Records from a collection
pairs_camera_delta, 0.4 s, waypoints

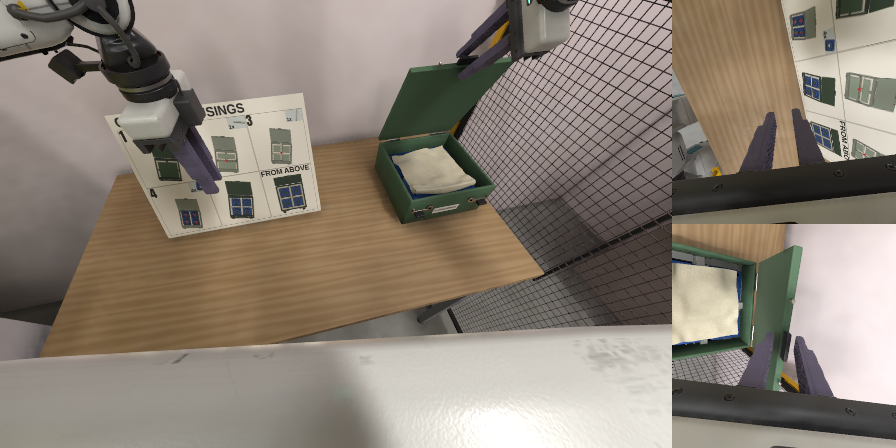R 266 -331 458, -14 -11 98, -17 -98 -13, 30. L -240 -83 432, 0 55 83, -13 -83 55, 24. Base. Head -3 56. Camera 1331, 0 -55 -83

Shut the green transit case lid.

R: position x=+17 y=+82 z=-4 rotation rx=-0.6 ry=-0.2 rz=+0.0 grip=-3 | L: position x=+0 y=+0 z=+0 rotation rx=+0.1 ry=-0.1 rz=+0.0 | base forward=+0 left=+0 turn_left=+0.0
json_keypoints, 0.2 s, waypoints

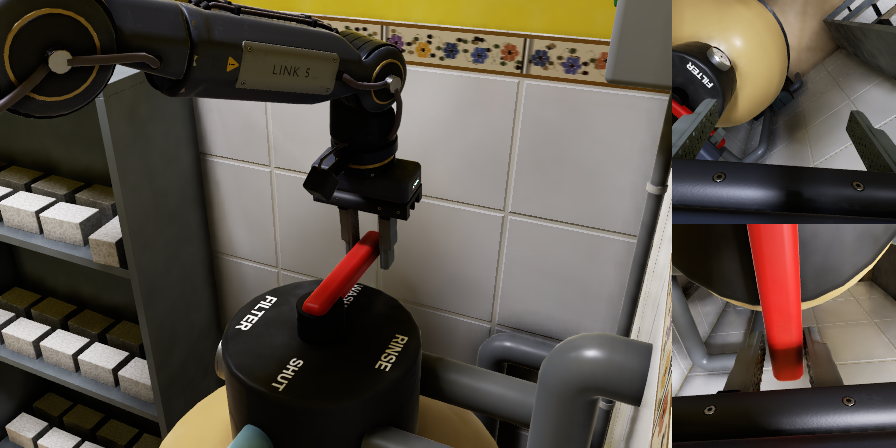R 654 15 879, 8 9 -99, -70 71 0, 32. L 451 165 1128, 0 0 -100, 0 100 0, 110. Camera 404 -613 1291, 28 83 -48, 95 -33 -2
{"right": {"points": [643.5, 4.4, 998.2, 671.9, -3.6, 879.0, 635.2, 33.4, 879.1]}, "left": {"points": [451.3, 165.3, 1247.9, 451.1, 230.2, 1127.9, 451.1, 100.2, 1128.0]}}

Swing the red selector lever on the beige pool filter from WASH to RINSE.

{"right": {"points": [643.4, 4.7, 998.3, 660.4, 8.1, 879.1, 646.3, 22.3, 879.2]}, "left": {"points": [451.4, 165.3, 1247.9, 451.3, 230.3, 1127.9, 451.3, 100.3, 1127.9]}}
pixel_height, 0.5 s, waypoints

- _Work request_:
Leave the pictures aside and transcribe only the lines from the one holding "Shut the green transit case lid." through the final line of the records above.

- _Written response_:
Shut the green transit case lid.

R: position x=+17 y=+82 z=-4 rotation rx=-0.6 ry=-0.2 rz=+0.0 grip=-3 | L: position x=+0 y=+0 z=+0 rotation rx=+0.1 ry=-0.1 rz=+0.0 | base forward=+0 left=+0 turn_left=+0.0
json_keypoints, 0.2 s, waypoints

R 654 15 879, 8 9 -99, -70 71 0, 32. L 451 165 1128, 0 0 -100, 0 100 0, 110. Camera 404 -613 1291, 28 83 -48, 95 -33 -2
{"right": {"points": [643.5, 4.4, 998.2, 671.9, -3.6, 879.0, 635.2, 33.4, 879.1]}, "left": {"points": [451.3, 165.3, 1247.9, 451.1, 230.2, 1127.9, 451.1, 100.2, 1128.0]}}

Swing the red selector lever on the beige pool filter from WASH to RINSE.

{"right": {"points": [643.4, 4.7, 998.3, 660.4, 8.1, 879.1, 646.3, 22.3, 879.2]}, "left": {"points": [451.4, 165.3, 1247.9, 451.3, 230.3, 1127.9, 451.3, 100.3, 1127.9]}}
pixel_height, 0.5 s, waypoints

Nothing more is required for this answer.